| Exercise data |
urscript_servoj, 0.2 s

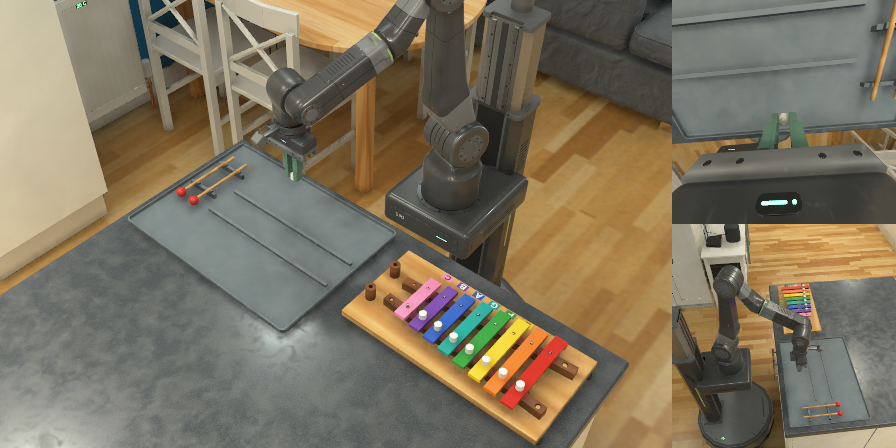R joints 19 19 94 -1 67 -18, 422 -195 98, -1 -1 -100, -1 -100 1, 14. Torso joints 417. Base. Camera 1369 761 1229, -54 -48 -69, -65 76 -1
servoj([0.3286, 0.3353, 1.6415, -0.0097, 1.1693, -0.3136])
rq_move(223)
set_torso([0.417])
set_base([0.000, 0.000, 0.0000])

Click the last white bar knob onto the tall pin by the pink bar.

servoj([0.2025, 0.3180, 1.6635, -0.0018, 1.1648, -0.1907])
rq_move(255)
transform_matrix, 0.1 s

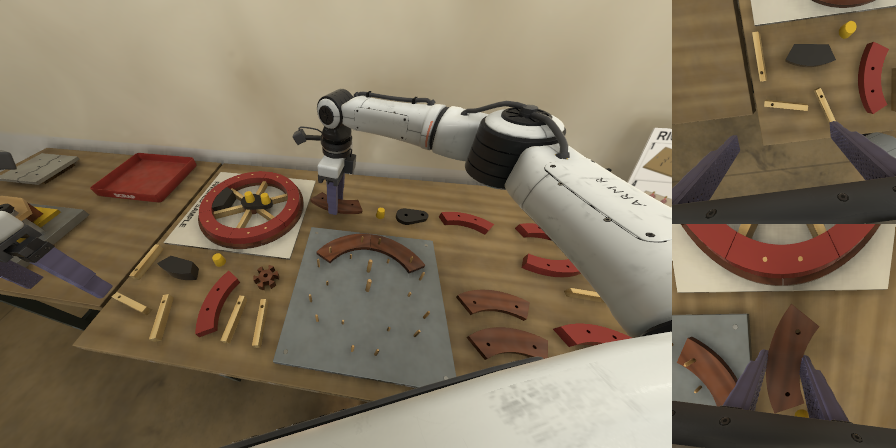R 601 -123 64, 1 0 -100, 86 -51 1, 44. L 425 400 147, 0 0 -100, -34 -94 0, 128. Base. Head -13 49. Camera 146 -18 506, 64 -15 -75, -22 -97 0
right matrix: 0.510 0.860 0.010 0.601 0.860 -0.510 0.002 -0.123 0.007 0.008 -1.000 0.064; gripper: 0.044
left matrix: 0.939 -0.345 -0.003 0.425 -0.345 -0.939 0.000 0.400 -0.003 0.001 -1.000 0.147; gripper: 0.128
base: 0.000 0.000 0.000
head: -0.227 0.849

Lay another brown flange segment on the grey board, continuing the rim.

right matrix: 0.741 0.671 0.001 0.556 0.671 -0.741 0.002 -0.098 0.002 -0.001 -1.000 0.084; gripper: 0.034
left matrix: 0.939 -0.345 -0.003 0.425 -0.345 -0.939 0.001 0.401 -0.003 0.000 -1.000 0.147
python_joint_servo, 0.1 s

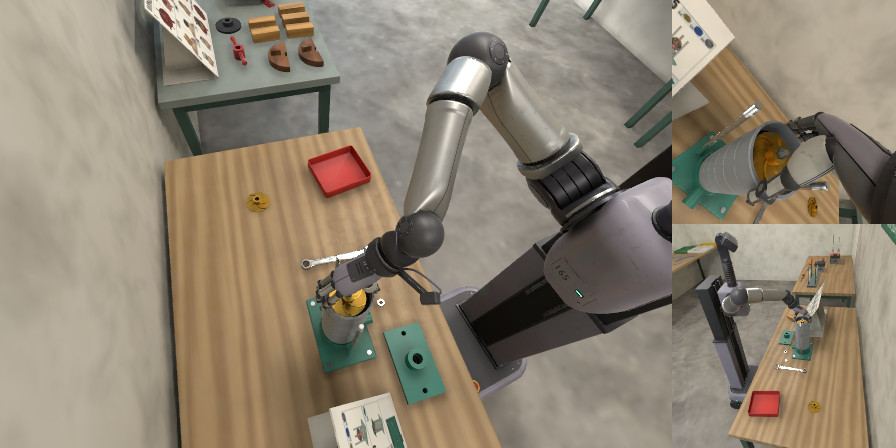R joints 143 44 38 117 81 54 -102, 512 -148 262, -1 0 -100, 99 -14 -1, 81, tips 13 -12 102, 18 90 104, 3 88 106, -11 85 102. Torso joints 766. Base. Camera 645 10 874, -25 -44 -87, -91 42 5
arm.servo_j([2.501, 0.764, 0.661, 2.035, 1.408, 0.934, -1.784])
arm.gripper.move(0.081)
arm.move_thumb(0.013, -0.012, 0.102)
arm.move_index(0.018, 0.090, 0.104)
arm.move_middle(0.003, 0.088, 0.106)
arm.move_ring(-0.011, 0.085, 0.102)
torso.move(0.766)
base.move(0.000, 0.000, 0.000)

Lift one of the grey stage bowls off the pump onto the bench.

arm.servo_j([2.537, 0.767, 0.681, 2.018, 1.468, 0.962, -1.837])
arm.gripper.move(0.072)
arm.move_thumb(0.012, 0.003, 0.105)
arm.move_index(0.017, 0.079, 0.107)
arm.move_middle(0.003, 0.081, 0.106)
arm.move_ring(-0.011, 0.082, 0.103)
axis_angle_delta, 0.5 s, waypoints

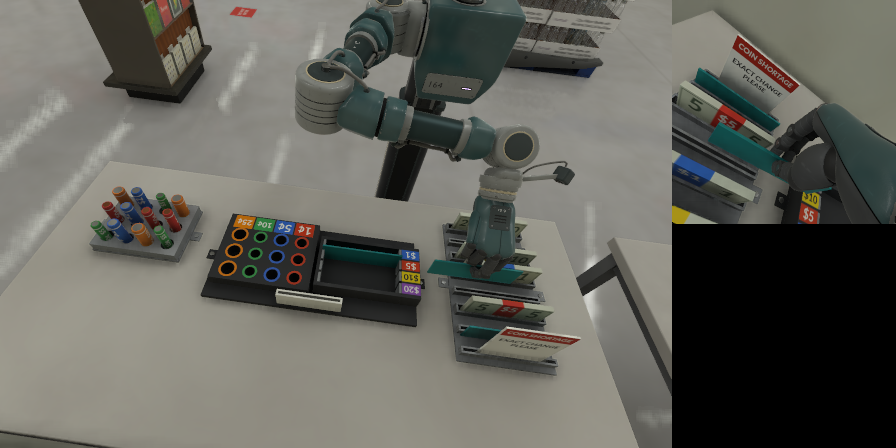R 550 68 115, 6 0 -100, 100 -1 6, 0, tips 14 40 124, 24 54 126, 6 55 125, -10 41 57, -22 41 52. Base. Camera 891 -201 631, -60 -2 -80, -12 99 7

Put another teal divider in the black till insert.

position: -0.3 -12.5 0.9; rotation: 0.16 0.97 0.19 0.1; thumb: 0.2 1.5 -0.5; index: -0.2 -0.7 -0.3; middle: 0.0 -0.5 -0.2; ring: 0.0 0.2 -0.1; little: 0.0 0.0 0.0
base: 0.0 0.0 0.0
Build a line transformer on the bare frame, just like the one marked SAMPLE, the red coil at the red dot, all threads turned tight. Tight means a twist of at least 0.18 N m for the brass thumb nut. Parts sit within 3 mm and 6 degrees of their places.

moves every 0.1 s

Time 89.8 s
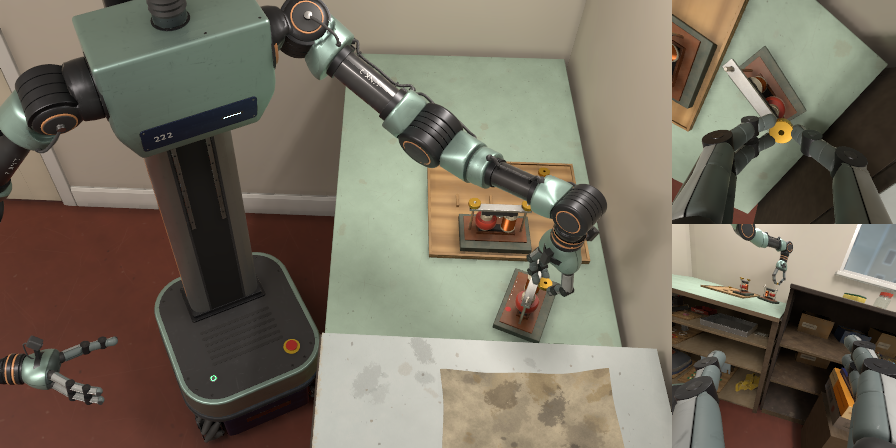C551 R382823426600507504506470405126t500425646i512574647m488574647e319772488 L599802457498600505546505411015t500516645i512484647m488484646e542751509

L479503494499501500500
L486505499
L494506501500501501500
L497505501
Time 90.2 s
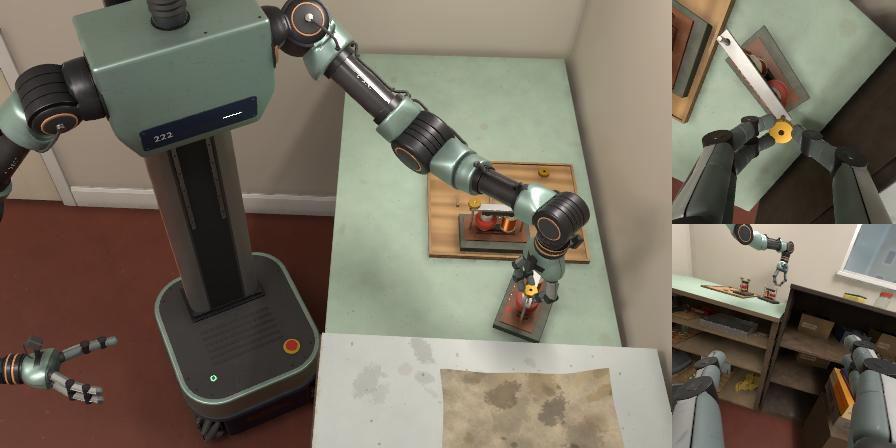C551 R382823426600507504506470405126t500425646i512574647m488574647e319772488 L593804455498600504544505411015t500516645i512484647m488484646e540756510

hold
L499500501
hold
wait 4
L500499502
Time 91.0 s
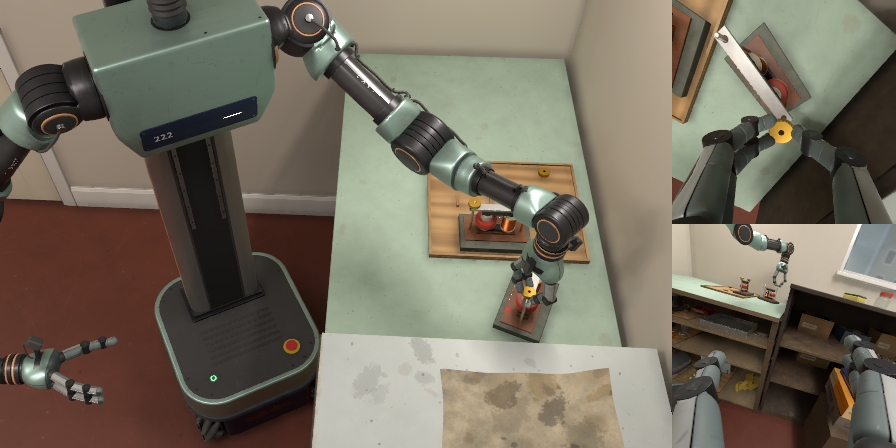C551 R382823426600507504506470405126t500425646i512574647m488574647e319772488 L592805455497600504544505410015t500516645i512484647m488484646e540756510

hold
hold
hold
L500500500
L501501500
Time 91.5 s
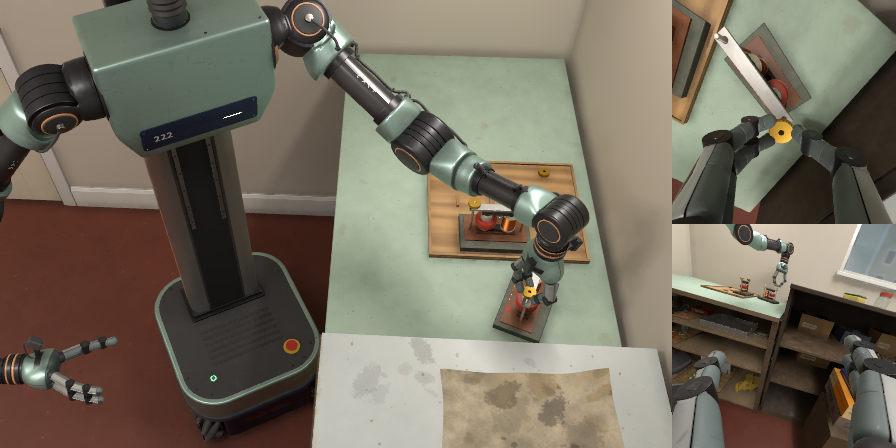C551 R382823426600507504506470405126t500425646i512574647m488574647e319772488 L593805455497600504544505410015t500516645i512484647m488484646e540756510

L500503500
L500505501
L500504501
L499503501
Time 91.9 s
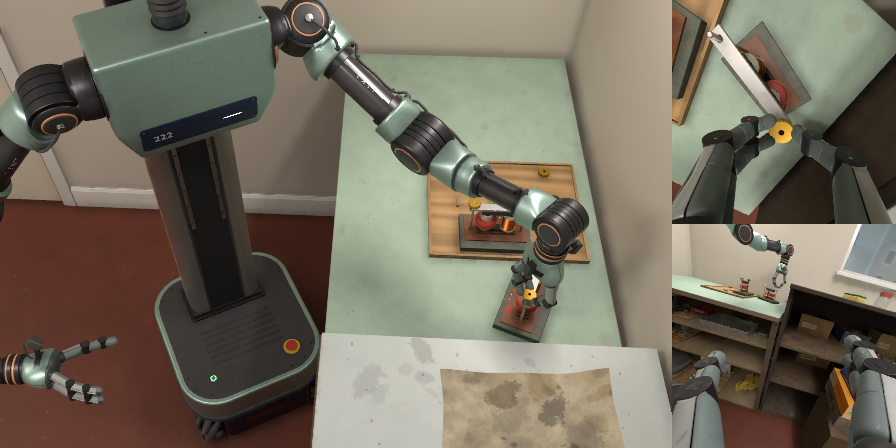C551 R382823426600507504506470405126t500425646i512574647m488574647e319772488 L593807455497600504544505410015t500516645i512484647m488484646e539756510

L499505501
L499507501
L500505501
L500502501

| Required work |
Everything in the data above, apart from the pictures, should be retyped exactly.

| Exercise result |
urscript_servoj, 0.2 s

R joints 19 19 94 -1 67 -18, 422 -195 98, -1 -1 -100, -1 -100 1, 14. Torso joints 417. Base. Camera 1369 761 1229, -54 -48 -69, -65 76 -1
servoj([0.3286, 0.3353, 1.6415, -0.0097, 1.1693, -0.3136])
rq_move(223)
set_torso([0.417])
set_base([0.000, 0.000, 0.0000])

Click the last white bar knob onto the tall pin by the pink bar.

servoj([0.2025, 0.3180, 1.6635, -0.0018, 1.1648, -0.1907])
rq_move(255)
transform_matrix, 0.1 s

R 601 -123 64, 1 0 -100, 86 -51 1, 44. L 425 400 147, 0 0 -100, -34 -94 0, 128. Base. Head -13 49. Camera 146 -18 506, 64 -15 -75, -22 -97 0
right matrix: 0.510 0.860 0.010 0.601 0.860 -0.510 0.002 -0.123 0.007 0.008 -1.000 0.064; gripper: 0.044
left matrix: 0.939 -0.345 -0.003 0.425 -0.345 -0.939 0.000 0.400 -0.003 0.001 -1.000 0.147; gripper: 0.128
base: 0.000 0.000 0.000
head: -0.227 0.849

Lay another brown flange segment on the grey board, continuing the rim.

right matrix: 0.741 0.671 0.001 0.556 0.671 -0.741 0.002 -0.098 0.002 -0.001 -1.000 0.084; gripper: 0.034
left matrix: 0.939 -0.345 -0.003 0.425 -0.345 -0.939 0.001 0.401 -0.003 0.000 -1.000 0.147
python_joint_servo, 0.1 s

R joints 143 44 38 117 81 54 -102, 512 -148 262, -1 0 -100, 99 -14 -1, 81, tips 13 -12 102, 18 90 104, 3 88 106, -11 85 102. Torso joints 766. Base. Camera 645 10 874, -25 -44 -87, -91 42 5
arm.servo_j([2.501, 0.764, 0.661, 2.035, 1.408, 0.934, -1.784])
arm.gripper.move(0.081)
arm.move_thumb(0.013, -0.012, 0.102)
arm.move_index(0.018, 0.090, 0.104)
arm.move_middle(0.003, 0.088, 0.106)
arm.move_ring(-0.011, 0.085, 0.102)
torso.move(0.766)
base.move(0.000, 0.000, 0.000)

Lift one of the grey stage bowls off the pump onto the bench.

arm.servo_j([2.537, 0.767, 0.681, 2.018, 1.468, 0.962, -1.837])
arm.gripper.move(0.072)
arm.move_thumb(0.012, 0.003, 0.105)
arm.move_index(0.017, 0.079, 0.107)
arm.move_middle(0.003, 0.081, 0.106)
arm.move_ring(-0.011, 0.082, 0.103)
axis_angle_delta, 0.5 s, waypoints

R 550 68 115, 6 0 -100, 100 -1 6, 0, tips 14 40 124, 24 54 126, 6 55 125, -10 41 57, -22 41 52. Base. Camera 891 -201 631, -60 -2 -80, -12 99 7

Put another teal divider in the black till insert.

position: -0.3 -12.5 0.9; rotation: 0.16 0.97 0.19 0.1; thumb: 0.2 1.5 -0.5; index: -0.2 -0.7 -0.3; middle: 0.0 -0.5 -0.2; ring: 0.0 0.2 -0.1; little: 0.0 0.0 0.0
base: 0.0 0.0 0.0
Build a line transformer on the bare frame, just like the one marked SAMPLE, the red coil at the red dot, all threads turned tight. Tight means a twist of at least 0.18 N m for the brass thumb nut. Parts sit within 3 mm and 6 degrees of their places.

moves every 0.1 s

Time 89.8 s
C551 R382823426600507504506470405126t500425646i512574647m488574647e319772488 L599802457498600505546505411015t500516645i512484647m488484646e542751509

L479503494499501500500
L486505499
L494506501500501501500
L497505501
Time 90.2 s
C551 R382823426600507504506470405126t500425646i512574647m488574647e319772488 L593804455498600504544505411015t500516645i512484647m488484646e540756510

hold
L499500501
hold
wait 4
L500499502
Time 91.0 s
C551 R382823426600507504506470405126t500425646i512574647m488574647e319772488 L592805455497600504544505410015t500516645i512484647m488484646e540756510

hold
hold
hold
L500500500
L501501500
Time 91.5 s
C551 R382823426600507504506470405126t500425646i512574647m488574647e319772488 L593805455497600504544505410015t500516645i512484647m488484646e540756510

L500503500
L500505501
L500504501
L499503501
Time 91.9 s
C551 R382823426600507504506470405126t500425646i512574647m488574647e319772488 L593807455497600504544505410015t500516645i512484647m488484646e539756510

L499505501
L499507501
L500505501
L500502501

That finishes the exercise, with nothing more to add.